What Doesn't Kill You Makes You Stranger

True Beauty for the Birds (Or Why Professional Actors Giggle) April 18, 2016

Life upon the wicked stage can sometimes be hilarious. I know that’s not how the song goes, and I probably shouldn’t find such extreme joy in things going wrong onstage. But I’m a terrible person, so I do.

Not when people get hurt or something costs the theatre thousands of dollars in damage. That’s not funny. But it’s the little things that bring me joy. Like fake birds playing dead onstage.

Right now I’m doing a show that has a big showgirl-style number with all of us in “bride” costumes. I have giant flower baskets on my hips, there’s a headdress that’s more than two feet tall on one of the girls, and one of the ladies has birds.

She has a birdcage on her head with two little (fake) white birds in it, and two white birds on each wrist.
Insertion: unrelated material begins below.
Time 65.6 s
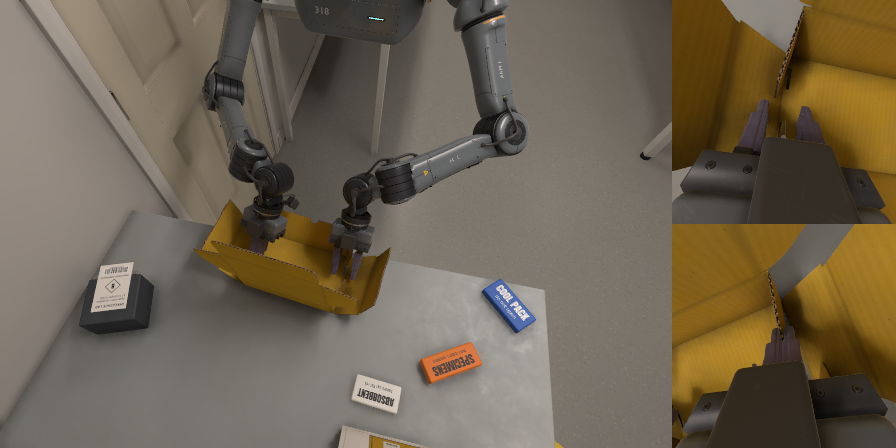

We all tipped on at the beginning of the number, and everything was going fine, until the first time Bird Girl had to move her arms… and her birds got stuck together. All of us were posing prettily, and she had gotten handcuffed by birds. Of course, I had been trying desperately not to giggle already. To free herself, the Bird Girl ripped her wrists apart, tore the birds off of one of her gloves. But the birds didn’t fall to the ground. No, no. They got caught on the feathers hanging from her glove. And they stayed there, upside down, clinging on by their dead little feet while Bird Girl danced.
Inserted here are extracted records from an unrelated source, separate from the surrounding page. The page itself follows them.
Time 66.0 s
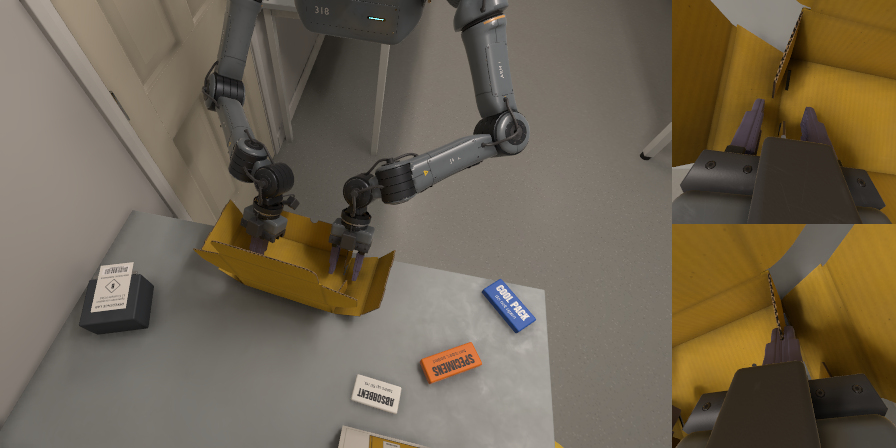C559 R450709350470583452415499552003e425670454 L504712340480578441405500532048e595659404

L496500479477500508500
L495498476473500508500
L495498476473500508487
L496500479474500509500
We got to a section where we were posing again, and in that stillness, the dead birds gave up on life and fell to the ground with a dull thunk. That’s when I started giggling in earnest, because there were just two bright white birds lying on the stage.

On her next move, Bird Girl managed to bend down and grab the dead birds, which was impressive considering the size of the headdress.
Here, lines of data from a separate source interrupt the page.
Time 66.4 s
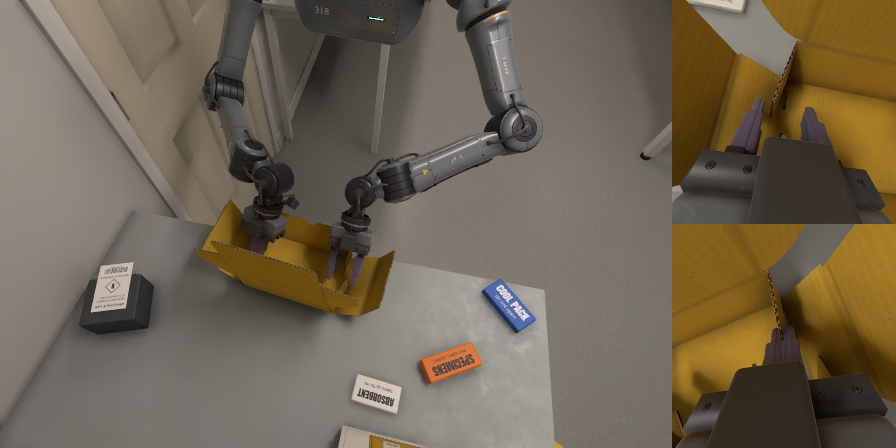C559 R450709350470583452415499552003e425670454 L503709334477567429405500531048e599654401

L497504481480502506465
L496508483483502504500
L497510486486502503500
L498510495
At this point, most of the people onstage had noticed the bird drama, which only made it better. Bird Girl danced with her fallen kin in her hand until the opportunity presented itself, and she threw the birds, sending them on one final flight into the wings.

That was about when singing real notes became impossible. One of the ladies who wasn’t in that number found the dead (still fake) birds in the wing and had no idea where in the show they could have come from. And that, my friends, is the true beauty of live theatre.